Ehemalige Heimkinder fordern Runden Tisch

Verlorene Jahre

Nach einer Anhörung des Bundestags-Petitionsausschusses hat der Verein ehemaliger Heimkinder einen Runden Tisch zur Aufarbeitung strukturellen Unrechts gefordert. Das müsse jetzt erfolgen und nicht erst in mehreren Jahren, sagte Rechtsanwalt Gerrit Wilmans am Montagabend in Berlin. Zudem forderte er den Gesetzgeber zum Handeln auf.
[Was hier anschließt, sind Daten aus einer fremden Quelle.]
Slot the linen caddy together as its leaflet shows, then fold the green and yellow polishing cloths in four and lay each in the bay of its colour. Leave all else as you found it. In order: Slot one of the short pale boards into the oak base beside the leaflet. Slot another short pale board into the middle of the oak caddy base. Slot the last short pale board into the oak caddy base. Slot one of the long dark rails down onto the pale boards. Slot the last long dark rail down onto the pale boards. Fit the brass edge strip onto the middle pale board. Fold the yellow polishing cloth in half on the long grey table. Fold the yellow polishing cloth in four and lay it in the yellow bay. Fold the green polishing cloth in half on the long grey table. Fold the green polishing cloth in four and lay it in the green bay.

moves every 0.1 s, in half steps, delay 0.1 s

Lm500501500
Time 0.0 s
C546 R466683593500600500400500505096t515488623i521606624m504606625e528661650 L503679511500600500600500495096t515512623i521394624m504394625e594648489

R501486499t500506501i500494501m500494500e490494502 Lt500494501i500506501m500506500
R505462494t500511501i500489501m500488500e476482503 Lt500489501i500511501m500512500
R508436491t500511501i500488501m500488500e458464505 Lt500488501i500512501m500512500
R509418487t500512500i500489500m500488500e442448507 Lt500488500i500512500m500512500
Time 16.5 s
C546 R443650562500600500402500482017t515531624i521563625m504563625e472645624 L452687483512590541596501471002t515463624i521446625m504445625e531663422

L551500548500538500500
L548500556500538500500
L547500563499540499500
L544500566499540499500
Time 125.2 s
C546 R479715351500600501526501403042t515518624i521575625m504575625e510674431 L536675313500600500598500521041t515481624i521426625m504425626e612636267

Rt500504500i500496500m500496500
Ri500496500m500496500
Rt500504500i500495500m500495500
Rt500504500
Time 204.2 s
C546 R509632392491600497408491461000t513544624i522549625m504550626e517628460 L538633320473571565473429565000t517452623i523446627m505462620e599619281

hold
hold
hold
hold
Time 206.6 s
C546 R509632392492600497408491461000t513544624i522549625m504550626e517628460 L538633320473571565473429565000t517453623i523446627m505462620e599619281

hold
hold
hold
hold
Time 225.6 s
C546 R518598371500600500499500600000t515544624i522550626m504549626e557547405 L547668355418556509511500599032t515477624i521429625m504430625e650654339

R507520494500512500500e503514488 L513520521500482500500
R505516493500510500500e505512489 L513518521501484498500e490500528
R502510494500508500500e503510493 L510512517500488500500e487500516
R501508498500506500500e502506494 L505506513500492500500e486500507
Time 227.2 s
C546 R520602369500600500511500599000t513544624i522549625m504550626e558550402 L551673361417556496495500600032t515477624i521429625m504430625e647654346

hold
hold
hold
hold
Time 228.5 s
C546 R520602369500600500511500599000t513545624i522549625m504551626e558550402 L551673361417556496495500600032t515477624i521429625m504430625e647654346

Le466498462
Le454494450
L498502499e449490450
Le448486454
Politik und Kirchen dürften nicht "auf eine biologische Lösung des Problems hoffen".

 (DR)

Zuvor hatten Experten in der nichtöffentlichen Beratung des Ausschusses betont, Missstände in Heimen seien in den 1950er, 60er und 70er Jahren ein strukturelles Problem gewesen. Seit 2006 befasst sich der Petitionsausschuss mit dem Schicksal von Heimkindern im Nachkriegsdeutschland. Der Verein fordert die Klärung fehlender Rentenanwartschaften für unbezahlte Arbeit der früherer Heiminsassen, für die keine Sozialversicherungsbeiträge bezahlt wurden. Weiter verlangt er von Staat und Kirchen eine Anerkennung moralischer Schuld wegen mangelnder Heimaufsicht. Der Verein geht von Tausenden Betroffener aus, die bis heute mit Problemen zu kämpfen hätten. Der Petitionsausschuss will seine Beratungen fortsetzen.

"Schon damals Unrecht"
Vier der Fachleute berichteten im Anschluss an die gut dreistündige Ausschusssitzung von dem Gespräch. Der Leiter des Instituts für Pädagogik der Universität Koblenz, Christian Schrapper, betonte, schon vor 50 Jahren hätten Fürsorgeheime in der Kritik gestanden. "Das war schon zur damaligen Zeit offensichtliches Unrecht", meinte er.

Der Berliner Erziehungswissenschaftler Manfred Kappeler bezeichnete die Qualifikation des pädagogischen Personals als katastrophal.
Bemerkenswert sei heute, dass für die "politisch opportune"
Aufarbeitung verfehlter Heimpädagogik in der DDR Geld vorhanden sei, für eine vergleichbare Forschung in den alten Bundesländern aber nur schwierig Mittel zu beschaffen seien. Der Berliner Sozialrechtler Johannes Münder betonte, in den 50er Jahren hätten sich die kirchlichen Träger massiv gegen eine gesetzliche Regelung der Heimaufsicht gewehrt.

Laut Wilmans machen die Expertenschilderungen deutlich, dass es nicht nur um Unrechts-Einzelfälle, sondern eine Systematik gehe. Deren Folge sei eine Vielzahl traumatisierter Menschen und zerstörter Biografien. Der FDP-Bundestagsabgeordnete Jens Ackermann, der dem Petitionsausschuss angehört, bekräftigte, das Gremium nehme das Thema sehr ernst und denke auch über die Form etwaiger Entschädigungen nach. Notwendig sei eine lückenlose Aufklärung der Vorkommnisse.

Nach Bekanntwerden der Vorwürfe haben die Kirchen mehrfach ihre "moralische Verantwortung" für frühere Missstände eingeräumt, zugleich aber vor falschen Verallgemeinerungen gewarnt. Aus ihrer Sicht spricht nichts dafür, dass die von den Anwälten der Betroffenen prognostizierte Opferzahl von 15.000 etwas mit der Realität zu tun haben könnte.

Eine systematisch angeordnete oder geduldete Misshandlung sei jedenfalls auszuschließen. Der Bundesverband katholischer Einrichtungen und Dienste der Erziehungshilfen (BVkE) hatte bereits 2006 erklärt, dass Misshandlungen keine generelle Praxis in kirchlichen Heimen gewesen seien.